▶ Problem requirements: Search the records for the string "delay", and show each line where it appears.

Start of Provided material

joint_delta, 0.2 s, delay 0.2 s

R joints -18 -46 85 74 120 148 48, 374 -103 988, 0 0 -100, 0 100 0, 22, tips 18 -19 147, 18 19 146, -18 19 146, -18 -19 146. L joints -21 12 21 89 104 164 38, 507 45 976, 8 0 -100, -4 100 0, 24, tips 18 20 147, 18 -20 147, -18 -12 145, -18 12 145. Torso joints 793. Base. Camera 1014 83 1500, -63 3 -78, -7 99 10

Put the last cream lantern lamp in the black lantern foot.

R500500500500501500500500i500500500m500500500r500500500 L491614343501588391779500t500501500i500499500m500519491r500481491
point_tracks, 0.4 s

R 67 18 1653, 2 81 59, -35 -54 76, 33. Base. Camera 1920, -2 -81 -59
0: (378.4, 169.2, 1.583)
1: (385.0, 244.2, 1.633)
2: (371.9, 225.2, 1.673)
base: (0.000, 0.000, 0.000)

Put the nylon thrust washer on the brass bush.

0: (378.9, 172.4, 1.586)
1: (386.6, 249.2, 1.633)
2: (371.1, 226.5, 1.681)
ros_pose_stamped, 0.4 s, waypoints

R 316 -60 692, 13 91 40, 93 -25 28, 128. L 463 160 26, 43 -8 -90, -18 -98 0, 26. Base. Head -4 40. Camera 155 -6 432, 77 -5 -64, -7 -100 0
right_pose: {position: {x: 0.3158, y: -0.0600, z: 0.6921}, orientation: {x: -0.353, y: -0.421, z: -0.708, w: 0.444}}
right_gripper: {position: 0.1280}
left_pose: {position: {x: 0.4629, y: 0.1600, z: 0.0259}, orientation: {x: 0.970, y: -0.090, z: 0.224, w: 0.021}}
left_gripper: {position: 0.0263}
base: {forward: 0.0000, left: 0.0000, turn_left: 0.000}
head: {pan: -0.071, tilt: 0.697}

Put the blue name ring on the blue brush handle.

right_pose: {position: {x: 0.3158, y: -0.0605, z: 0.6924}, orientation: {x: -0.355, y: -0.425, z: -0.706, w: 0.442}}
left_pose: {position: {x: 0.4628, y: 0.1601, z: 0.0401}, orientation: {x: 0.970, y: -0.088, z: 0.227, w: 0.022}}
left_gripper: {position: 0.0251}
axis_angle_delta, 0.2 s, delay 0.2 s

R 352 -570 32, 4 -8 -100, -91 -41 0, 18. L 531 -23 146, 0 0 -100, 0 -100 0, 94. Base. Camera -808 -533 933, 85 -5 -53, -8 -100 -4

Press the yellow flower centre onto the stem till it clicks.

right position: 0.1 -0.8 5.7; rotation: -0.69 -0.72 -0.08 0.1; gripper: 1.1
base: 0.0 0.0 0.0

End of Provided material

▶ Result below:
joint_delta, 0.2 s, delay 0.2 s
axis_angle_delta, 0.2 s, delay 0.2 s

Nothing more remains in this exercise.